Outside Lands offers an opportunity for her to reach new audiences and speak directly to her people all at once, and it’s also a chance for her to prepare for the release of her upcoming EP Can’t Eat Clout, which she announced on Thursday. The whole project was inspired by the tough, guiding question typically recounted by industry elders: “Who’s actually there for you when the house lights turn off?” Everything she’s learned answering that question brought her to this new music.

The four-track EP will be out on Sept. 15 through Text Me Records. The first single, “Paloma No Vuelve Amar,” is out now with La Doña drawing from the cultural images of a dove, which holds several meanings in Latin culture. “Loser Girl” was originally conceived as a hip-hop diss track, but appears on the EP like a souldies recording. It wouldn’t be La Doña without a hyphy nod, so she taps rapper Tia Nomore – another emerging Bay Area creative powerhouse, who stars in the upcoming A24 film Earth Mama – for the final track, “Show Me How You Livin.” There, La Doña shows how her sound moves listeners through various multicultural party rooms, playing different styles in one succinct package.
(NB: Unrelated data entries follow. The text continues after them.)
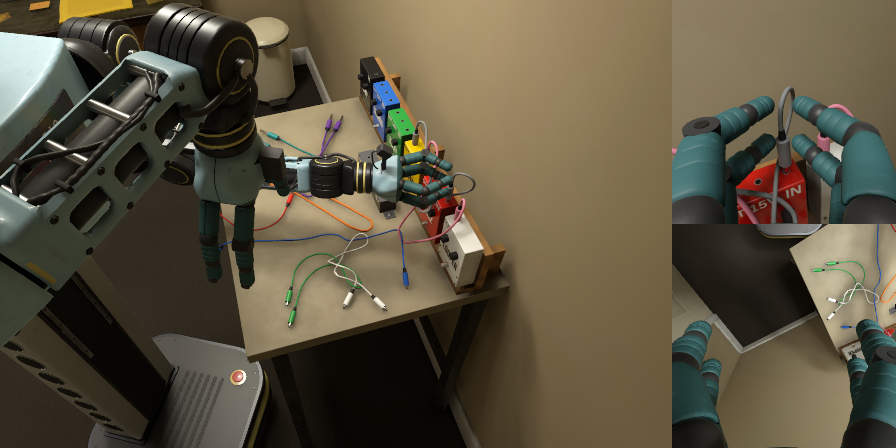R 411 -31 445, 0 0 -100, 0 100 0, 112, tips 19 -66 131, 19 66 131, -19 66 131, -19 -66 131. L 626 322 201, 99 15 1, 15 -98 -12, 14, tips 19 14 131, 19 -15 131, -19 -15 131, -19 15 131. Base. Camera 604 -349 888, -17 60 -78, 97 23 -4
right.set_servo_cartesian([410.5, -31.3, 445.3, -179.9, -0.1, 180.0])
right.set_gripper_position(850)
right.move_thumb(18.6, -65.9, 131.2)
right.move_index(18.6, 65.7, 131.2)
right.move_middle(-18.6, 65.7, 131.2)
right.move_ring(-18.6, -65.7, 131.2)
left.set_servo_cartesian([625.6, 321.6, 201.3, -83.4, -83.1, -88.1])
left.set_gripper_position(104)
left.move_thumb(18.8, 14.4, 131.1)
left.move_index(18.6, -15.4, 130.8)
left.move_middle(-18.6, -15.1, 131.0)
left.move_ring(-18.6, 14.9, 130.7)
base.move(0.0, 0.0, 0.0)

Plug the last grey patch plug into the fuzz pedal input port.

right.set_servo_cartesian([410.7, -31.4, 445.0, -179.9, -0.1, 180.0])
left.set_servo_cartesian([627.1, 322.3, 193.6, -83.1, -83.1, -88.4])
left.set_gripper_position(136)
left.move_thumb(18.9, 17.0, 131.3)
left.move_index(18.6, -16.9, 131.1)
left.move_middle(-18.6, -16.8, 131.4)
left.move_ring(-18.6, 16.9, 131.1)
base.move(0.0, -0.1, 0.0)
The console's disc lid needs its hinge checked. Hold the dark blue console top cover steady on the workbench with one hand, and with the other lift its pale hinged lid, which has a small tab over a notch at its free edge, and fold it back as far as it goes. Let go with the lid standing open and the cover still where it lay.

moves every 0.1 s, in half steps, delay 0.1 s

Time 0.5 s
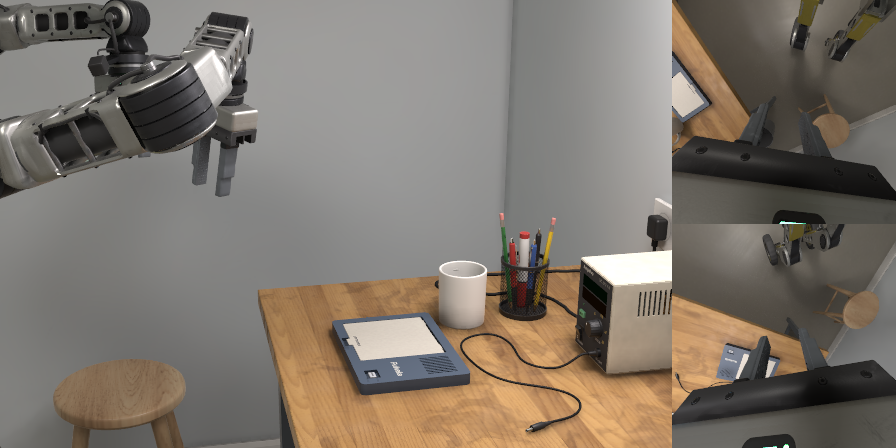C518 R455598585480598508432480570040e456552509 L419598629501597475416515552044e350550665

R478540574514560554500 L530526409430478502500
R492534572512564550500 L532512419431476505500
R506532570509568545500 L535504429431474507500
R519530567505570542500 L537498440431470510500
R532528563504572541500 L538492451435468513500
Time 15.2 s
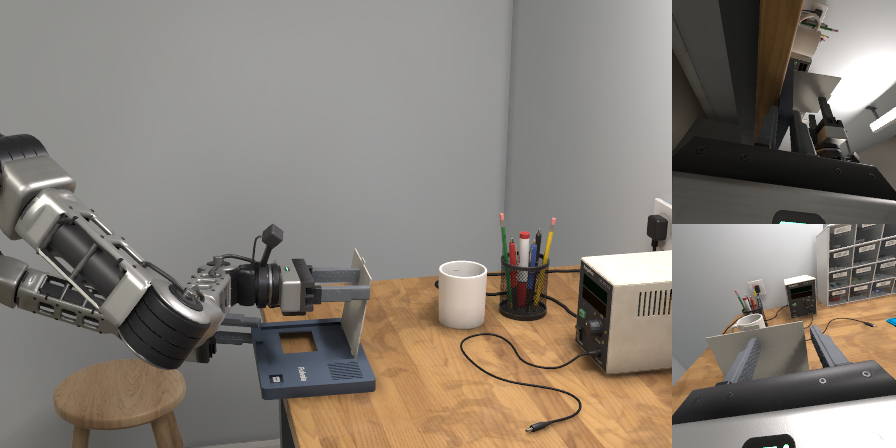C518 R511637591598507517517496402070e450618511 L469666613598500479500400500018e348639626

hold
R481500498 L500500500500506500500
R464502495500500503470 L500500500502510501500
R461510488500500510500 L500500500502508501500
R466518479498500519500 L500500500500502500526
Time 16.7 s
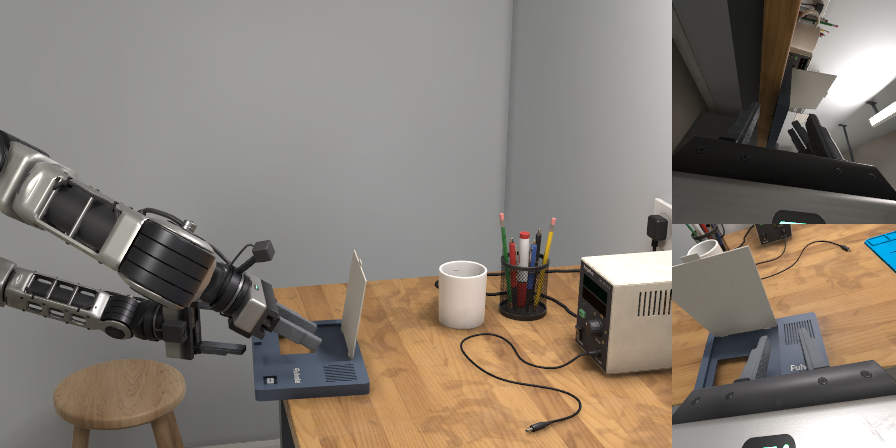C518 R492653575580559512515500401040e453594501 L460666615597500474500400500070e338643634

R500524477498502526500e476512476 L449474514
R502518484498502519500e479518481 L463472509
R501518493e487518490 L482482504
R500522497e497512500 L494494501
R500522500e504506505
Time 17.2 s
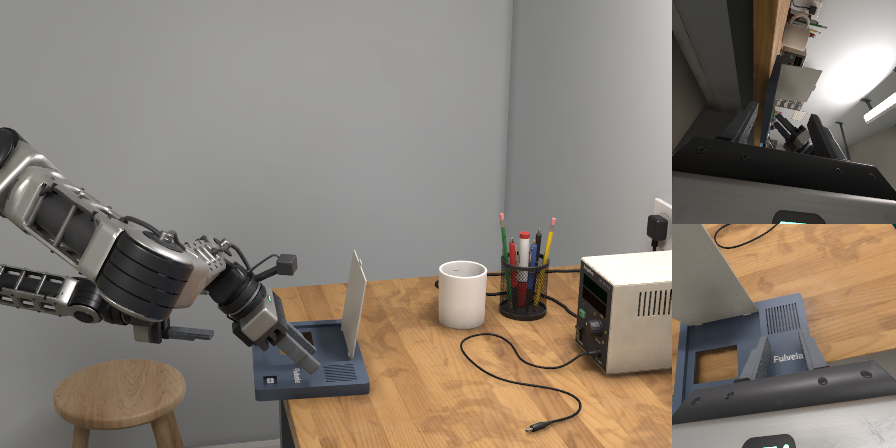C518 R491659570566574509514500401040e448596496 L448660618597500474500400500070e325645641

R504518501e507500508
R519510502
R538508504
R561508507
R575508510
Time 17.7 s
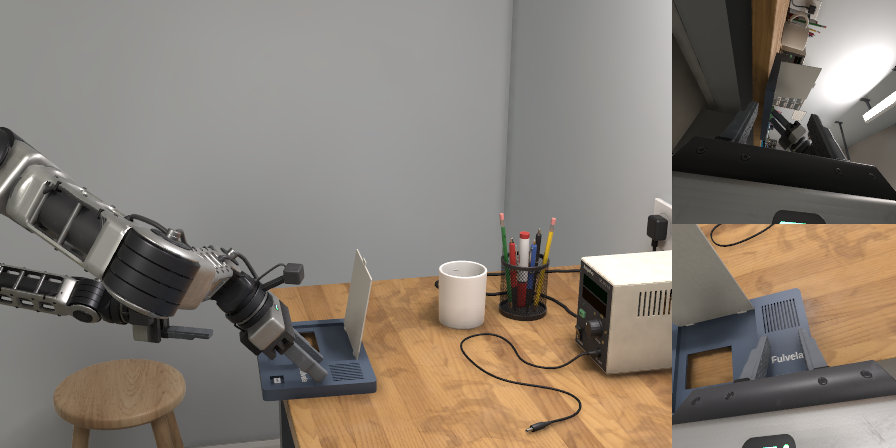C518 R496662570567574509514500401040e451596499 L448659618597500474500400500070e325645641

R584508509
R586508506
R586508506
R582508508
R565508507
The project coincides with a live sessions follow-up, featuring tracks from the EP that she directed with a 13-piece band.

But despite everything happening in her career, La Doña is committed to only rising up in the music game if she can hold it down for her people  — whether it’s handling Oakland’s Town Business or fighting to keep the radical spirit of San Francisco’s streets alive.
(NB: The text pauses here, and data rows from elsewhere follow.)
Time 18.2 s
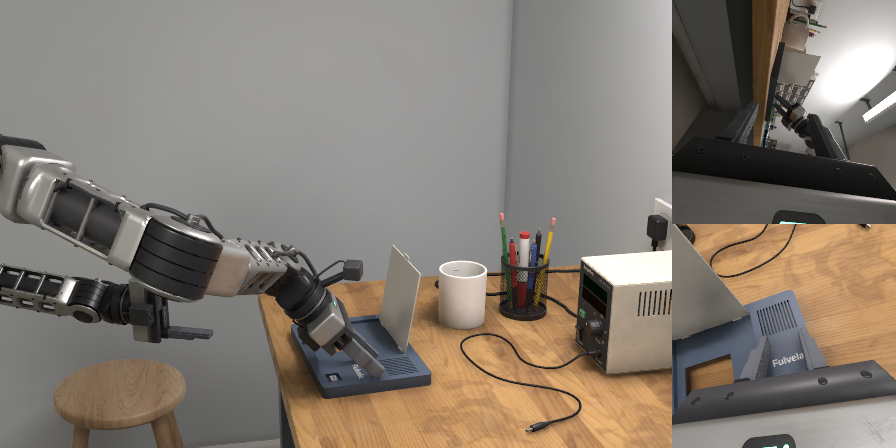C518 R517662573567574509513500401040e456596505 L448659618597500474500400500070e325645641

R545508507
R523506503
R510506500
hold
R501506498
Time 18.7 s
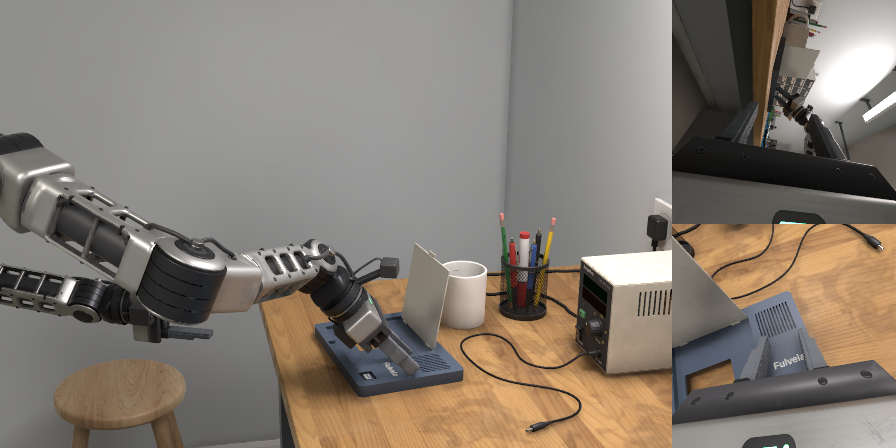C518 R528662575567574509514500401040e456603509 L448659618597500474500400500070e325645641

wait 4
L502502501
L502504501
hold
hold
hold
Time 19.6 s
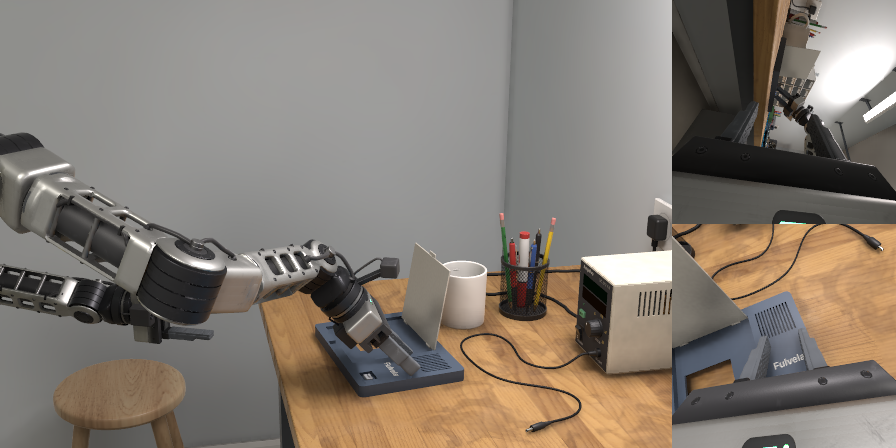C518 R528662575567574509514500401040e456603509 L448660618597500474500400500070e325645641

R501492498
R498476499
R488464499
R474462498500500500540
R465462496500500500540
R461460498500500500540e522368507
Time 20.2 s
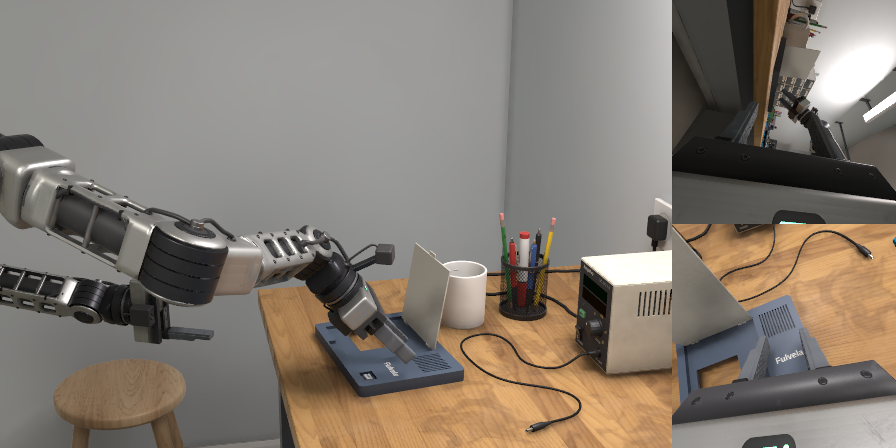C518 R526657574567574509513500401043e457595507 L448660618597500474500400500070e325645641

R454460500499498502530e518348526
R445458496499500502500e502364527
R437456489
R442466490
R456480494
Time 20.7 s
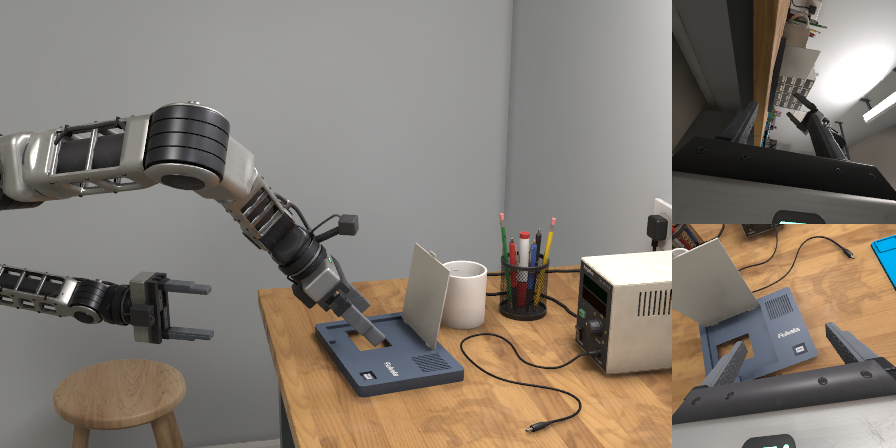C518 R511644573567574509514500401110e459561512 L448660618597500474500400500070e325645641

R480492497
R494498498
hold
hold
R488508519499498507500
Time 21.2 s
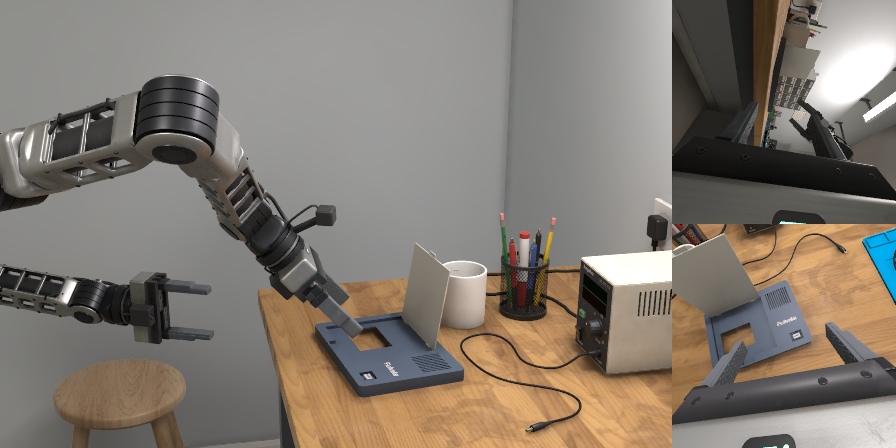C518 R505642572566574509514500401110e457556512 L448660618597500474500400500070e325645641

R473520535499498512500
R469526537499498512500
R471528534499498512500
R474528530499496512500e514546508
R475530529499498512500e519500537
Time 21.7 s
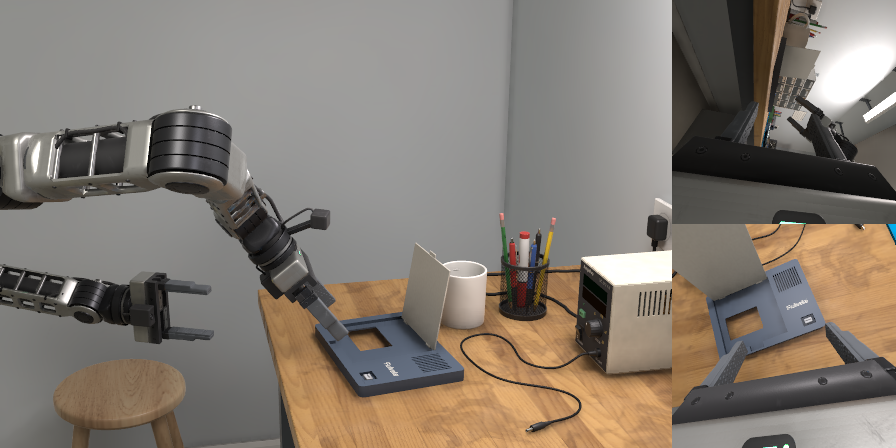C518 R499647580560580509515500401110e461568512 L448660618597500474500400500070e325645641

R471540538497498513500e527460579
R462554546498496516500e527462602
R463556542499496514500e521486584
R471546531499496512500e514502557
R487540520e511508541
“If you’re attracted to my project because of the versatility and because of the authenticity, then maybe you should observe and respect the community that I come from,” La Doña says. “But that’s not popular when you say that to label executives.”

With accolades adding up, La Doña is starting to see a clearer picture. When notable brands reposted or engaged with her, management and labels took note, but when she shared what was important to her, like her work teaching elementary and middle school kids music, those industry types met her with silence. She’s especially committed to her work as an artist-educator-activist: She’s one of the ’23-’24 California Creative Corps fellows. This secures her ability to be an independent artist next year. Plus, teaching humbles and grounds her.

“I couldn’t leave them. I have to do this work,” she says of her students. “[They] don’t give a fuck how many YouTube views I have, that I am playing Outside Lands.”

Just after this interview ended, former President Barack Obama included La Doña’s single from last year, “Penas con Pan” on his 2023 summer playlist. It almost seemed like a bizarre coincidence, especially after La Doña talked about her own disinterest in the double-edged sword that comes with public clout.

Reached for comment on the phone later, La Doña was taken aback. “I was confused and surprised. I was in this really heavy meeting about trauma-informed practices, and my homie was like, ‘LOL Obama listens to La Doña,’” she says, wondering how Obama heard the track. (Maybe it was the visuals where she experiments with mushrooms.) ”I’m not super into the nation-state and how it’s organized,” she shares plainly.

She’s not focused on what public figures are listening to her music. Instead, she wants people to connect with her message and take away one thing: “Wherever you’re at, take on the responsibility of always listening to yourself first and being exactly who you are no matter who is observing you or looking at you or asking for something else.”